IBM PE_RTE 1.2.0.17 [September 29, 2015]
MPI:
MPICH:
PAMI:
- Critical fixes for Silent Data Corruption
- General fixes
PDB:
POE:
IBM PE_RTE 1.2.0.16 [October 30, 2014]
MPI:
MPICH:
PAMI:
- Critical fixes for Silent data corruption in certain PE RTE PAMI and MPICH apps
PDB:
POE:
IBM PE_RTE 1.2.0.15 [May 16, 2014]
MPI:
MPICH:
PAMI:
- Critical fixes for Silent data corruption in some PAMI, MPICH, & OpenSHMEM apps, PAMI Fence Operations
- General fixes
PDB:
POE:
IBM PE_RTE 1.2.0.14 [January 13, 2014]
MPI:
MPICH:
- GENCI: negative source returned from MPI_Waitany
- General fixes.
POE:
- Fixed a problem in mpfort due to library path name.
- Fixed a problem in line number missing in light weight core file.
- Fixed a problem that caused 0031-161 EOF ON SOCKET CONNECTION error message.
- Fixed an issue that generates excessive GOMP_CPU_AFFIBITY warning messages.
- Fixed a problem in some PE compiler scripts which write error messages to stdout.
- General fixes.
MDCR:
PAMI:
- Changed the default values for MP_POLLING_INTERVAL and MP_DEBUG_SLOT_DATA_SIZE.
- General fixes.
PDB:
IBM PE_RTE 1.2.0.13 [May 28, 2013]
MPI:
- Possible data corruption with Linux RDMA applications that change malloc behavior.
POE:
MDCR:
PAMI:
- Possible data corruption with Linux RDMA applications that change malloc behavior.
PDB:
IBM PE_RTE 1.2.0.12 [March 15, 2013]
MPI:
- Display a warning message in cases where FCA is not supported.

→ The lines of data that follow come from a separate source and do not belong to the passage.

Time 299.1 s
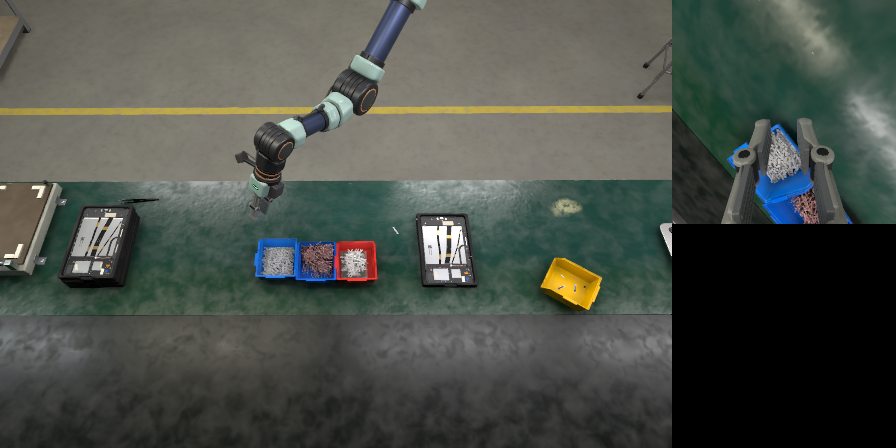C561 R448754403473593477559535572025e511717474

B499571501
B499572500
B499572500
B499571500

- Add support for MP_EAGER_LIMIT data sizes with a K or M value.
- Fixed an issue in MPI_Scatterv with complex data types.

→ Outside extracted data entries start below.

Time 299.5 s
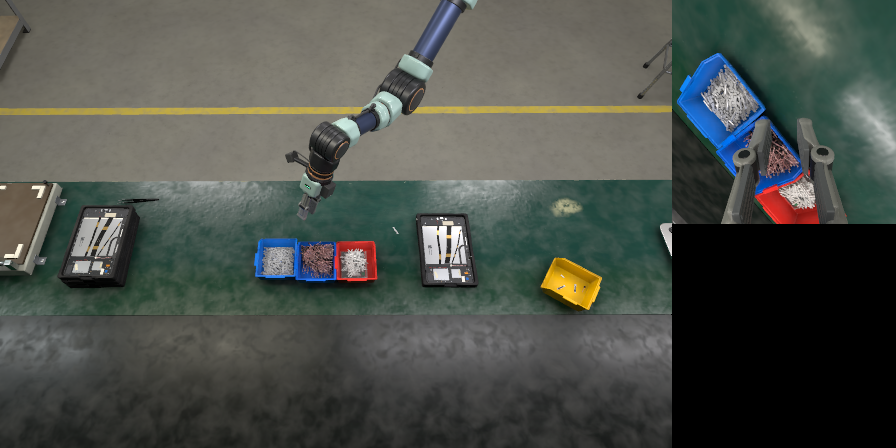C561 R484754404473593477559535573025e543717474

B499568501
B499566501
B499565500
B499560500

- Fixed a deadlock due to out of order messages..
- Fixed a problem in MPI_SendRecv with data sizes less than 232 bytes.
- Fixed a Linux Fortran module compatibility issue.
- Fixed various Intel MPI binary compatibility issues.

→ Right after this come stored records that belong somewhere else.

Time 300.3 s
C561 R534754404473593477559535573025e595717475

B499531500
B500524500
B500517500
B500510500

- Fixed a problem with the MPI IO file format.
- Changed the MP_EUIDEVELOP default to "min".
- Fixed a problem where MPI jobs hang with MPI_Iprobe using mpich2.
- Fixed a problem with the number of available MPI-IO threads.
- Fixes an internal buffer too small error with MPCI.
- Fixes an issue with library paths.
- Changed alltoall throttle to 32 outstanding sends.
- Fixed a shared memory assert case on initialization.
- Ensure that MPI_Wtime is syncronized with MPICH2.
POE:
- Fixed an issue with creating an initial PMD log in /tmp.
- Added out of memory killer support.
- Fixed a problem where POE reports a signal number when a task exits.
- Fixed a problem with user space jobs hanging on nodes where InfiniBand is not configured.
- Warn users when lightweight core files were requested however the system is not able to generate the files.
- Updated PMD to dynamically open shared libraries where appropriate.
- Change POE to use a default of core task affinity when MP_PE_AFFINITY is set for x86 environments.
- Fixed a problem with MP_COREFILE_FORMAT set to STDERR causing poe pulse timeouts.
- Fixed a problem with the format of the debug socket data.
- Fixed an issue in standalone POE to set the XLSMPOPTS bindlist option.
- Updated static CPU set configuration command.
- Fixed a LoadLeveler compatibility issue with PE 1.1 and PE 1.2.
- Updated packaging & installation for support of multiple releases & rolling upgrades.
- Fixed an issue with SSH security authentication message exchanges.
- Fixed a problem with incorrect endpoint values while running sub jobs.
MDCR:
PAMI:
- Fixed several issues in the pe_node_diag script displaying host name & shmmax results.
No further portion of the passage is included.